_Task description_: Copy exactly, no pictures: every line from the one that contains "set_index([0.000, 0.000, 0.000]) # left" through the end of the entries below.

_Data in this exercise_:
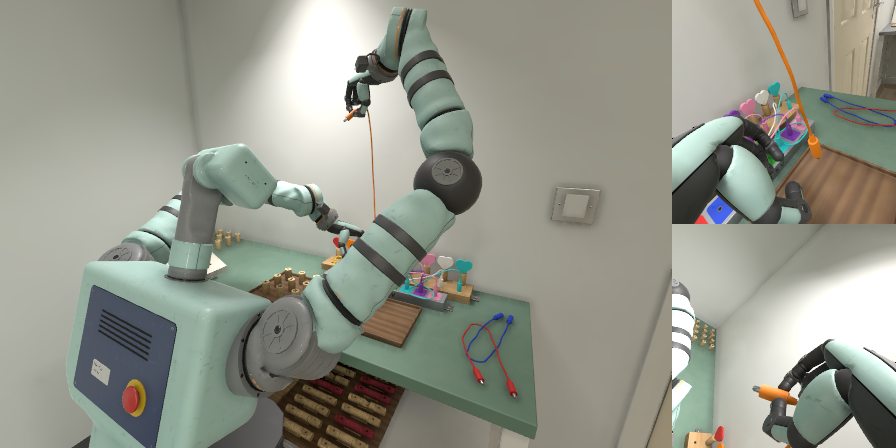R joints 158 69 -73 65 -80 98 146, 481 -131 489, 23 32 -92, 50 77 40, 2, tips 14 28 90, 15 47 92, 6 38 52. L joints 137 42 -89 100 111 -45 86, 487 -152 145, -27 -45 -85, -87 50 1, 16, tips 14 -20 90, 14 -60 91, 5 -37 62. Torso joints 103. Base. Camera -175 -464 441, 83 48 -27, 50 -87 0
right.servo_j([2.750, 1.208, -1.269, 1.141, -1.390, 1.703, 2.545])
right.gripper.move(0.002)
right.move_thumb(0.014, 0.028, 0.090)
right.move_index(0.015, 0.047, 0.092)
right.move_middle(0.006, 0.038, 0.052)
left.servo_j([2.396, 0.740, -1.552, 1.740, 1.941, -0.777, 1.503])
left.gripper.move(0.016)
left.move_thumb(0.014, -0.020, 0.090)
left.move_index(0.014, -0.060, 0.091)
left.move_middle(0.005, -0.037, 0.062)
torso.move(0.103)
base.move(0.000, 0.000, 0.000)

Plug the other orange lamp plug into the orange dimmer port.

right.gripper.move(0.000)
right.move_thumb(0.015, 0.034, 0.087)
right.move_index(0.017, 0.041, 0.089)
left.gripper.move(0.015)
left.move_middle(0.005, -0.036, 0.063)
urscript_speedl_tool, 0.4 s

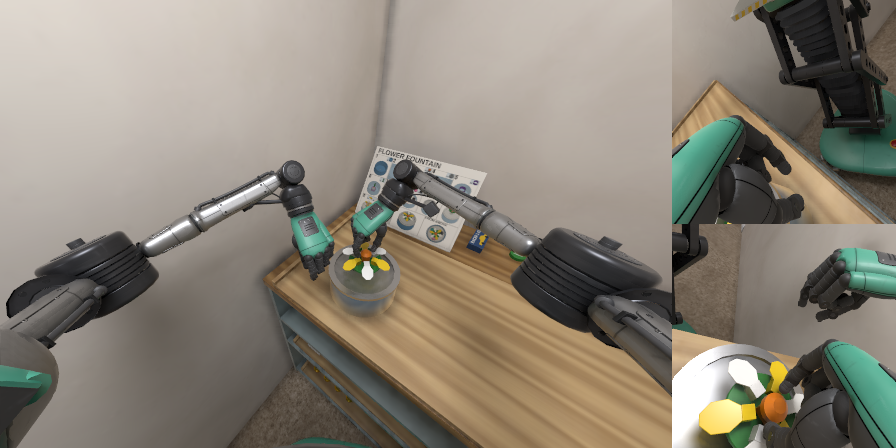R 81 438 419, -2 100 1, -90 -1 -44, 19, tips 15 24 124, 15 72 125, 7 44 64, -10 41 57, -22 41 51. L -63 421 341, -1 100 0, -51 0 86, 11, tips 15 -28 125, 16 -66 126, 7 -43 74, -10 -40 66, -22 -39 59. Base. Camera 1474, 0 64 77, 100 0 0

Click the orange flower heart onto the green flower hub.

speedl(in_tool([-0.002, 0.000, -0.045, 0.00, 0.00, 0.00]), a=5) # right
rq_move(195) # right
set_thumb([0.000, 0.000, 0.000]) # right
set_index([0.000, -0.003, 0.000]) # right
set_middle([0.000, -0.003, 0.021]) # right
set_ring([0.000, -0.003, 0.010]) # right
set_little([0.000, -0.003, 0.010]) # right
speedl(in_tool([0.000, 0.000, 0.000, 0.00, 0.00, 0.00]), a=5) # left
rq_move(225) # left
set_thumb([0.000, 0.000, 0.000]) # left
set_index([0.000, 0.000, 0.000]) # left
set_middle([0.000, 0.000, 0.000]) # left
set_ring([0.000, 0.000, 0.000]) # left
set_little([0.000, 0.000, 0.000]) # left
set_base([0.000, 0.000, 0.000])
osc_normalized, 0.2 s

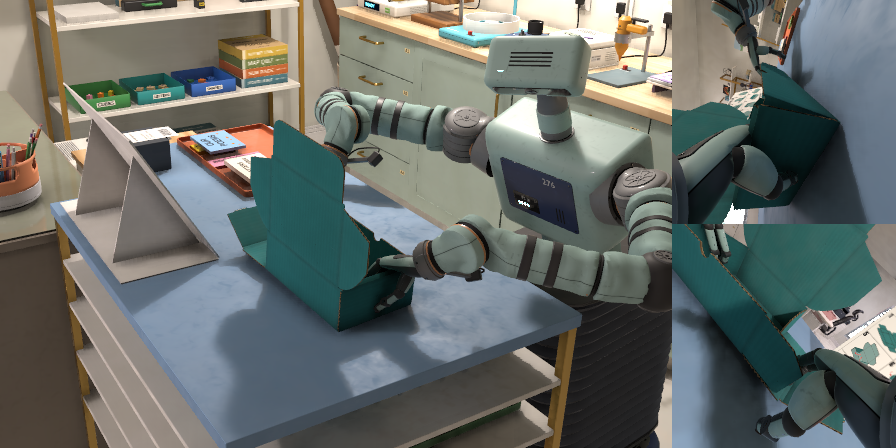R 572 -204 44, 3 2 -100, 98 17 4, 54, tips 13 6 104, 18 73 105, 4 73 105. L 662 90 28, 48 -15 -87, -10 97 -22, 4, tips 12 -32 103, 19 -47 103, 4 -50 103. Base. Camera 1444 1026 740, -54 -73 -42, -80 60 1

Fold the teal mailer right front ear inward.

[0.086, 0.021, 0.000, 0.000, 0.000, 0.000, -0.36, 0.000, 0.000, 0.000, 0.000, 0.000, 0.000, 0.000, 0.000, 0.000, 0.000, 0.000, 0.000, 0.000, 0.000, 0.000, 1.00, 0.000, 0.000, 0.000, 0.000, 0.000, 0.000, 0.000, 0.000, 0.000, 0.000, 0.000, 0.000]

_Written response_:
set_index([0.000, 0.000, 0.000]) # left
set_middle([0.000, 0.000, 0.000]) # left
set_ring([0.000, 0.000, 0.000]) # left
set_little([0.000, 0.000, 0.000]) # left
set_base([0.000, 0.000, 0.000])
osc_normalized, 0.2 s

R 572 -204 44, 3 2 -100, 98 17 4, 54, tips 13 6 104, 18 73 105, 4 73 105. L 662 90 28, 48 -15 -87, -10 97 -22, 4, tips 12 -32 103, 19 -47 103, 4 -50 103. Base. Camera 1444 1026 740, -54 -73 -42, -80 60 1

Fold the teal mailer right front ear inward.

[0.086, 0.021, 0.000, 0.000, 0.000, 0.000, -0.36, 0.000, 0.000, 0.000, 0.000, 0.000, 0.000, 0.000, 0.000, 0.000, 0.000, 0.000, 0.000, 0.000, 0.000, 0.000, 1.00, 0.000, 0.000, 0.000, 0.000, 0.000, 0.000, 0.000, 0.000, 0.000, 0.000, 0.000, 0.000]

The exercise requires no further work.